Dimension Expression Rules

Dimensions can only reference fields from accessible models

A dimension can reference its own model's fields and fields from models connected via many-to-one relationships. This includes transitive relationships where you can access fields through a chain of many-to-one relationships.

// ✅ Good - direct relationship
dimension customer_name {
model: orders
definition: @aql users.name ;; // each order has one user
}

// ✅ Good - transitive relationship
dimension customer_city {
model: orders
definition: @aql cities.name ;; // each order has one user, each user has one city
}

// ❌ Bad - trying to access many side
dimension user_orders {
model: users
definition: @aql orders.id ;; // each user has many orders - cannot access
}

// ❌ Bad - no relationship path
dimension product_category {
model: users
definition: @aql products.category ;; // users and products are not related
}

Use dimensionalize() when accessing the many side

To access data from the "many" side of a relationship in a dimension, you must use aggregation with dimensionalize(). This converts the aggregated metric into a dimension that can be used for grouping and filtering.

// ✅ Good - using dimensionalize to access many side
dimension total_spent {
model: users
definition: @aql sum(orders.amount) | dimensionalize(users.id) ;;
}

// ✅ Good - counting related records
dimension order_count {
model: users
definition: @aql count(orders.id) | dimensionalize(users.id) ;;
}

// ❌ Bad - trying to access many side directly
dimension last_order_amount {
model: users
definition: @aql orders.amount ;; // Error: cannot access many side
}

Use dimensionalize() only once at the top level

The dimensionalize() function should only be used once per dimension and at the top level of the expression. Nesting it within other expressions or mixing different grains can lead to unexpected behavior.

// ✅ Good - single dimensionalize at top level
dimension customer_lifetime_value {
model: users
definition: @aql sum(orders.amount) | dimensionalize(users.id) ;;
}

// ❌ Bad - nested dimensionalize
dimension complex_calc {
model: users
definition: @aql
sum(orders.amount) | dimensionalize(users.id) +
count(reviews.id) | dimensionalize(users.id)
;;
}

// ❌ Bad - dimensionalize not at top level
dimension avg_order_by_category {
model: categories
definition: @aql
avg(sum(orders.amount) | dimensionalize(users.id))
;;
}

Window functions in dimensions operate on full table

Window functions in dimensions always run on the complete underlying table before any filters are applied. This is important for performance considerations and understanding your results.

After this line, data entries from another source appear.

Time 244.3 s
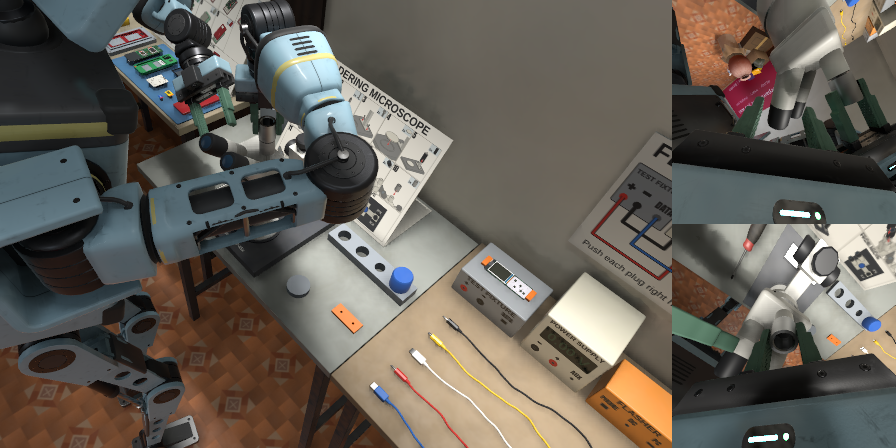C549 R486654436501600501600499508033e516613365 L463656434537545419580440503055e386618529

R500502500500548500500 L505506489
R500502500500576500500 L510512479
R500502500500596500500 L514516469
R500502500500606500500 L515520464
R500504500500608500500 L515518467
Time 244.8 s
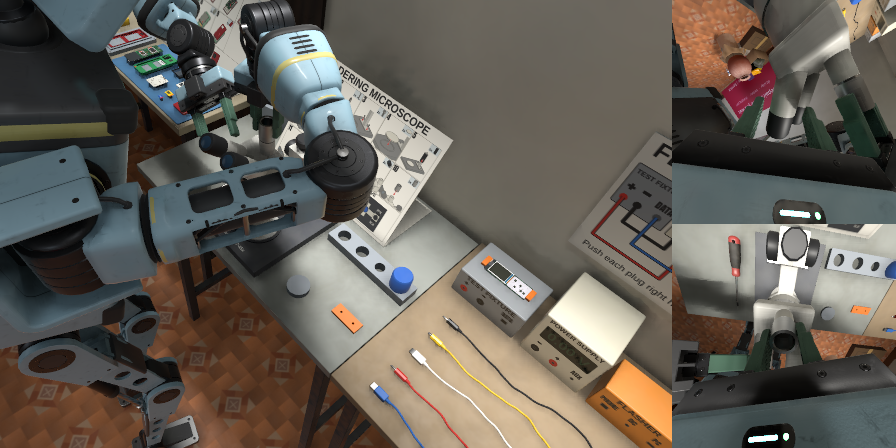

// Understanding the scope
dimension revenue_rank {
model: orders
definition: @aql rank(order: orders.amount | desc()) ;;
// Note: This ranks ALL orders by amount, not just filtered ones
// If you filter to show only 2024 orders, you might see ranks like 145, 203, 567
// because the ranking was done across all orders in the table
}

dimension user_age_rank {
model: users
definition: @aql rank(order: users.age | desc()) ;;
// This ranks ALL users by age, even if you later filter to a specific country
// Filtered results might show non-consecutive ranks
}

To limit window functions to specific filters, you have two approaches:

// Approach 1: Use dimensionalize with metric and where
dimension revenue_rank_2024 {
model: orders
definition: @aql
rank(order: min(orders.amount) | where(orders.created_at >= @2024) | desc())
| dimensionalize(orders.id, orders.amount)
;;
// This moves calculation to a context with unique orders.amount values
}

// Approach 2: Use case() to control ranking
dimension revenue_rank_2024_only {
model: orders
definition: @aql
case(
when: orders.created_at >= @2024,
then: rank(order: case(
when: orders.created_at >= @2024,
then: orders.amount,
else: 999999999 // Push non-2024 orders to bottom
) | desc()),
else: null
)
;;
// Returns rank for 2024 orders only, null for others
}

Metric Expression Rules

Avoid using dimensions without aggregation

While technically possible to use dimensions without aggregation in metrics, this creates fragile metrics that require the dimension to be included in the end-user's explore to avoid errors. This can cause confusion for end users who typically expect metrics to aggregate data.

// ✅ Good
metric total_revenue {
definition: @aql sum(orders.amount) ;;
}

// ❌ Bad - dimension without aggregation
metric total_revenue {
definition: @aql orders.amount ;;
}

Only introduce grouping when absolutely necessary

Metrics should be flexible and adapt to any grouping chosen by end users in their explorations. Avoid hard-coding time periods or dimensions into metric names and definitions. Only use grouping within metrics for nested aggregations where the grouping is essential to the calculation itself.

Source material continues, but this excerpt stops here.